Ending of the year presents us with the opportunity to look back and reflect the past year. Fortunately, if you happen to be in Facebook, they provide the review for you in their "yearly review"-app. Based on your status updates of your year, the app puts them together and presents your year to you. Then you can share it. To be extra kind Facebook also pre filled the text on the status update.
In many ways, one could consider this as a nice gesture and piece of software from Facebook. Now we don’t have to do the hard work at reflecting back our year. No need to think and decide the important points. In a true style of the Silicon Valley solutionism the problem is solved. - Of course, I know I do not have to share the presentation if I don’t want to, but it is popping in my feed time and time again and every time I get shivers down my spine from this.
Why?
Well, first it reminds me of how much this big corporation knows about me, or think it knows. And the information served to us in the form of yearly review is just a fraction of data Facebook collects about us. (and sells to their advertisers.) This yearly presentation just shows us a little glimpse of the algorithms working in the background. Churning away quietly, patiently collecting all the little bits and pieces we pour into it.

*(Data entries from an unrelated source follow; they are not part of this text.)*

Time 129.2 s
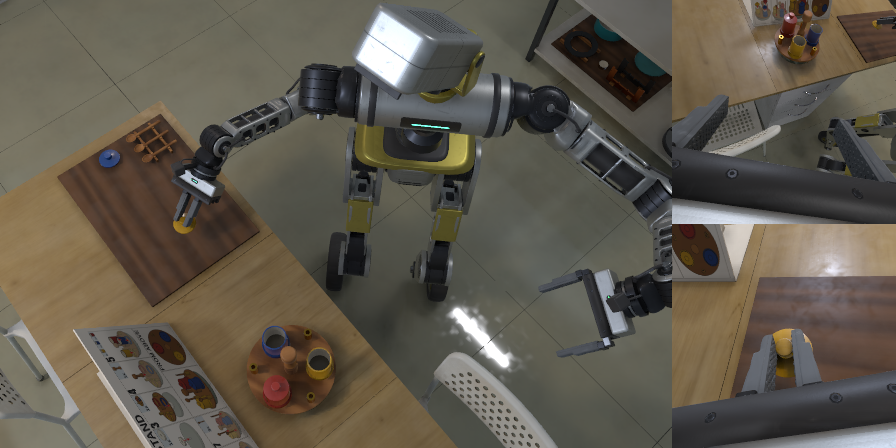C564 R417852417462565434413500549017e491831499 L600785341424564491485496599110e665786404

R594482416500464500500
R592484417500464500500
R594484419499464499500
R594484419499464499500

It is not that algorithms are bad in some way; they are essentially just pieces of code, instructions to do predefined task. But the way and cases we use them trouble me. Why isn’t there more open algorithms aimed to enhance commonwealth and wellbeing? This video by Harlo Holmes for example, is just a tiny peek on what we could achieve with algorithms, when put on to good use. Why is it that the most sophisticated algortihms are used to gather information about us, categorising us like a herd and then selling this information to advertisers? You can be single, married, divorced, male, female, white, gay, in your mid twenties, etc. You might also be profiled to like a certain genre of clothing, music, movies. You are most active with these friends, and then your friend's data is compared to yours etc.... All this to collect a profile of the way you act, what makes you happy -how to deliver an advertisement that speaks to you. For your benefit, naturally. Another technological solution to a problem that doesn’t need solving: how to deliver ads so that they are effective and not annoying. (IMHO: all ads are annoying by their nature. )
There are naturally many more uses for algorithms; Christopher Steiner has a nice review of algorithms in his book: Automate this: How Algorithms came to rule our world.